The idea for BARN took shape in 2012 as a group of woodworkers, fiber artists, and other community members came together around a common goal of finding a home for makers and artisans. They envisioned an active community place where people of all skill levels could pursue their interests and learn from each other in a regional center for hands-on creativity. With the dedicated work of a founding board, numerous other committed volunteers, and generous donors, land was purchased in late 2012.

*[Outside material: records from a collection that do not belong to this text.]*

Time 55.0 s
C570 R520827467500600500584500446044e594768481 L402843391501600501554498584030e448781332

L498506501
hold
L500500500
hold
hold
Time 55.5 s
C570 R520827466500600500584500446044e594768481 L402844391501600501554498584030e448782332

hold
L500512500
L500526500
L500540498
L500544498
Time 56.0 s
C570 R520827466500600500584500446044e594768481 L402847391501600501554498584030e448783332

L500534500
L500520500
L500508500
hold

BARN building under construction
A fiber class at the Rolling Bay BARN location

Rolling BARN

In March 2014, BARN rented a temporary space in Rolling Bay (dubbed ‘Rolling BARN’) to test how BARN would operate in a permanent building. Memberships, classes, and public events were offered in this 2,000-square-foot facility. During the next two years, noted local architect Johnpaul Jones created a design for the permanent building and fundraising continued. Construction began in early 2016.

Ribbon Cutting

The grand opening of BARN’s new facility in June 2017 honored the work of the tremendous number of people involved in creating BARN. The traditional red ribbon spanned the front of the building and a long line of volunteers cut it in unison. The doors opened, the public invited in, and BARN was launched – a stunning testimony to the power of working together with vision, commitment, and generosity.

The ribbon cutting at the BARN grand opening

Land Acknowledgement Statement

“Every part of this soil is sacred in the estimation of my people. Every hillside, every valley, every plain and grove, has been hallowed by some sad or happy event in days long vanished.” – Chief Seattle 1854

The land on which we gather is within the aboriginal territory of the suq̀ʷabš “People of Clear Salt Water” (Suquamish People). Expert fisherman, canoe builders and basket weavers, the suq̀ʷabš live in harmony with the lands and waterways along Washington’s Central Salish Sea as they have for thousands of years. Here, the suq̀ʷabš live and protect the land and waters of their ancestors for future generations as promised by the Point Elliot Treaty of 1855.